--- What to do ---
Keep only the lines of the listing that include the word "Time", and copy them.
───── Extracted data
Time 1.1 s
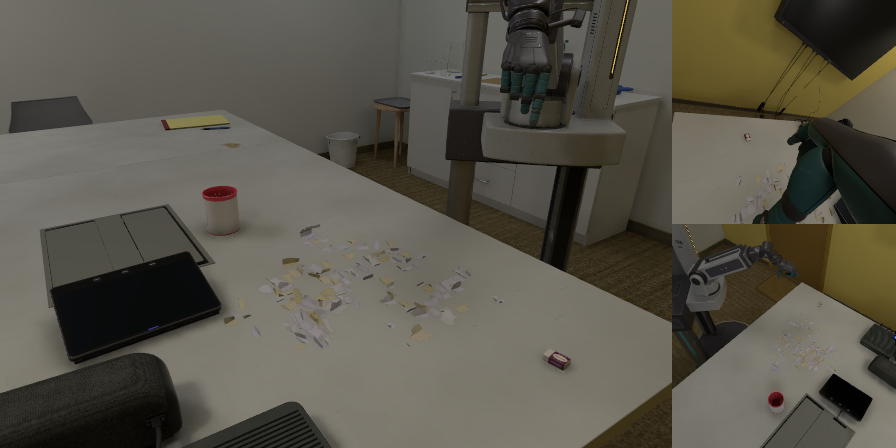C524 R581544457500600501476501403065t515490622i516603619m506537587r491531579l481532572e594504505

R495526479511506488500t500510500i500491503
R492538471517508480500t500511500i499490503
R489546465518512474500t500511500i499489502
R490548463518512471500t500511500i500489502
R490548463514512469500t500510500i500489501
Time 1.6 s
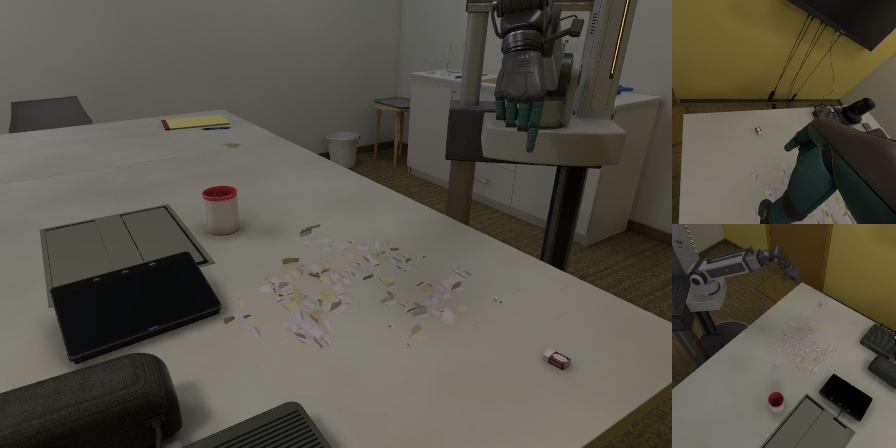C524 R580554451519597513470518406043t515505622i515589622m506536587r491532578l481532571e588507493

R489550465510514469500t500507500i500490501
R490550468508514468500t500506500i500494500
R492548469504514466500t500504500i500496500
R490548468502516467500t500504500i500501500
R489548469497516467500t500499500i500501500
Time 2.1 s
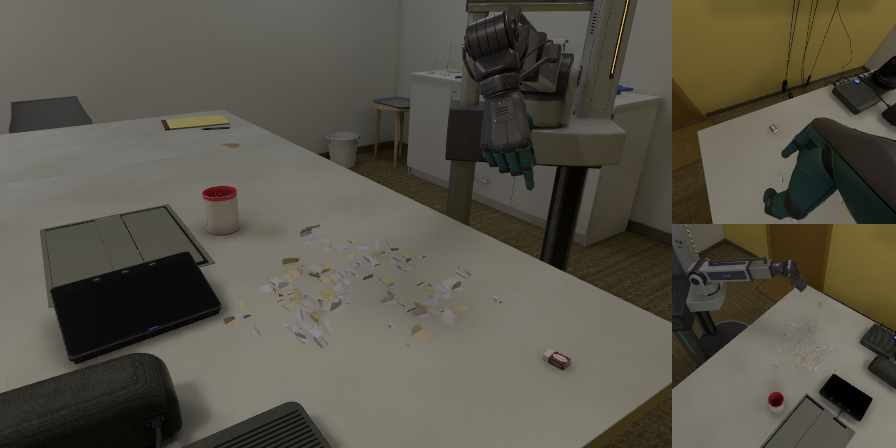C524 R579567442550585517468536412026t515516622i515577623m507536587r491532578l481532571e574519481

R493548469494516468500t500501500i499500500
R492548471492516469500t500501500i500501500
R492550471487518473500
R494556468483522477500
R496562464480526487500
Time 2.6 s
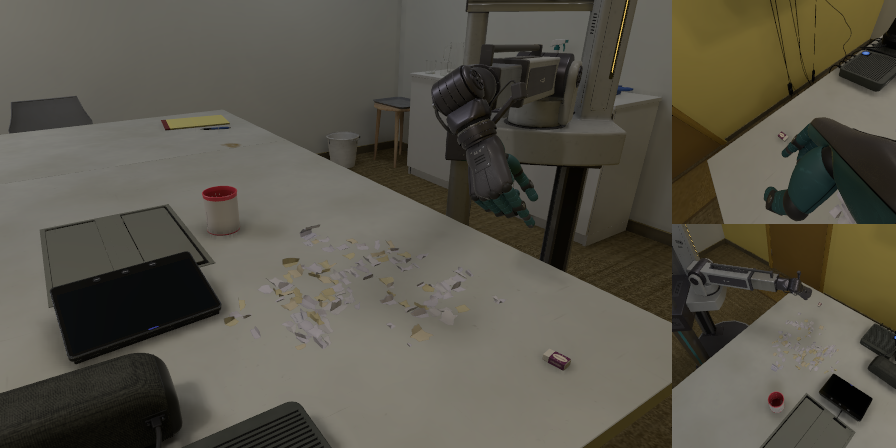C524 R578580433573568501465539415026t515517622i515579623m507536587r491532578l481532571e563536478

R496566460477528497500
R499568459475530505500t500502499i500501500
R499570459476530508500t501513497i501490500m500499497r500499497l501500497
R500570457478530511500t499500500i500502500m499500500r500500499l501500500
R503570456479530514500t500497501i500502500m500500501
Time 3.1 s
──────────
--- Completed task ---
Time 1.1 s
Time 1.6 s
Time 2.1 s
Time 2.6 s
Time 3.1 s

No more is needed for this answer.